Way to work with directory structure

Hello everyone.

I’ve been using Terraform for around 6 month now, and it’s been great.
I’m having a directory, with shared directory referenced using remote_state.
Ex:

├── provider.tf
├── shared
│   ├── main.tf
│   ├── outputs.tf
│   └── provider.tf -> ../provider.tf
├── prod
│   ├── a
│   │   ├── data.tf
│   │   ├── main.tf
│   │   ├── provider.tf -> ../../provider.tf
│   │   └── variables.tf
│   └── b
│       ├── data.tf
│       ├── main.tf
│       ├── provider.tf -> ../../provider.tf
│       └── variables.tf
└── dev
    ├── a
    │   ├── data.tf
    │   ├── main.tf
    │   ├── provider.tf -> ../../provider.tf
    │   └── variables.tf
    └── b
        ├── data.tf
        ├── main.tf
        ├── provider.tf -> ../../provider.tf
        └── variables.tf

How do I do it so when shared/ updated, all those depend on it is also updated?

Thanks.

@bentinata,

If you are running Terraform locally on a Unix based machine, it’s possible to symbolic link to the main shared/provider.tf.
ln -s file_path link_path

I also would also suggest looking into Terraform workspace when having two logical environments with similar resources.

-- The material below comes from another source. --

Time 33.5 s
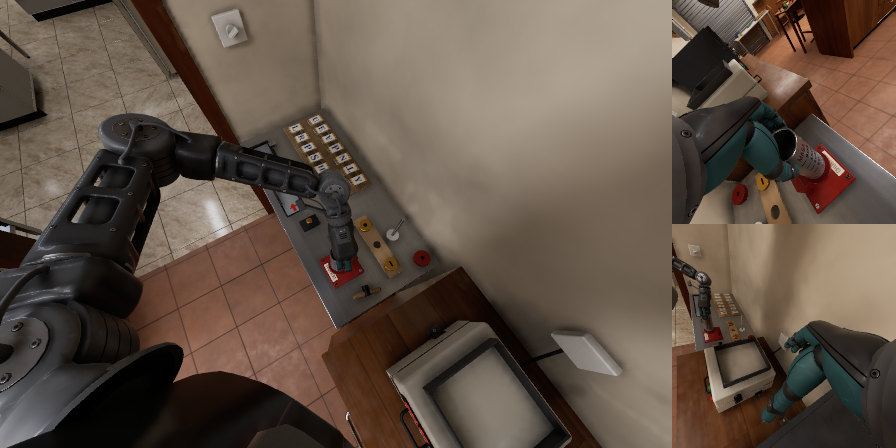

This provider.tf actually symlinked to the root one. Since all it does is defining provider with non-sensitive data.

My question would be:
How to run tell dev/a to update when shared is updated? Since inside dev/a/main.tf there’s remote_state data reference to shared.

Hi @bentinata!

Terraform does not currently have any built-in way to cascade runs from one configuration to another. Teams that have architectures like this will tend to run Terraform in automation and then use the automation system to orchestrate the cascading runs.

For example, if you are running Terraform in Jenkins (not a recommendation, just an example) you can configure it such that if one job succeeds it will automatically start a build for one or more downstream jobs.

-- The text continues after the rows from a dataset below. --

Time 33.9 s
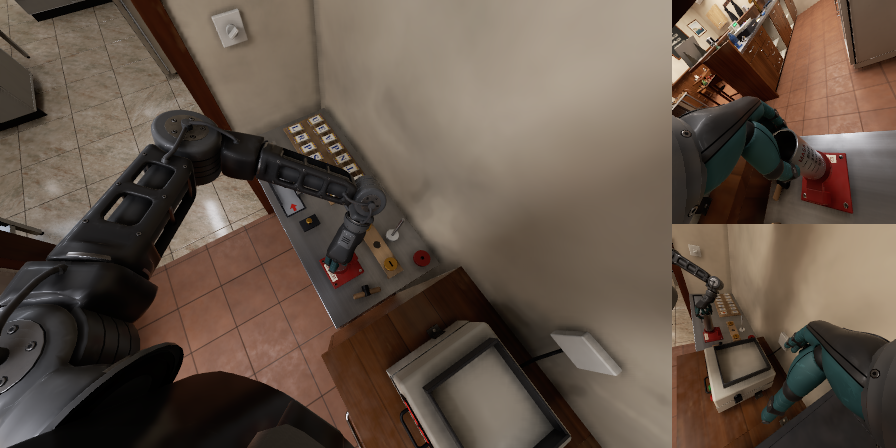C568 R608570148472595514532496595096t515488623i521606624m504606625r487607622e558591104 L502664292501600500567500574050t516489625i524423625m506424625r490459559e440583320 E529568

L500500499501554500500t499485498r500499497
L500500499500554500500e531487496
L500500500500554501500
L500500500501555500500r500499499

Some organizations prefer a more ad-hoc model, where updates to the shared configuration are designed to be backward-compatible and downstream configurations gradually adopt those updates as part of plans made for other reasons. Whether this is appropriate for your case will depend on what exactly you’re managing with the shared configuration and thus whether it’s possible to apply a change without tight coordination with consumers of those objects.

I’m using Terraform Cloud/Terraform Enterprise, with single TFE workspaces for each environment subdirectory. Currently experimenting with automatic trigger runs with manual definition of paths. So, shared will only triggered when shared/ directory changes, but dev/a would both run when dev/a/ and shared/ changes.

Do you have any other suggestion? Thanks.

Terraform Cloud does not currently have a built-in mechanism for one run to trigger another. To achieve that, I think you’d need to interact with the Terraform Cloud API and implement automation in terms of that rather than in terms of the terraform CLI program specifically.

The Terraform Cloud API team prepared some docs on API-driven runs that might be helpful. Unfortunately I don’t have direct experience with that myself, so I can’t offer any more specific ideas than that, but perhaps someone else with more Terraform Cloud API experience can chime in with some more thoughts.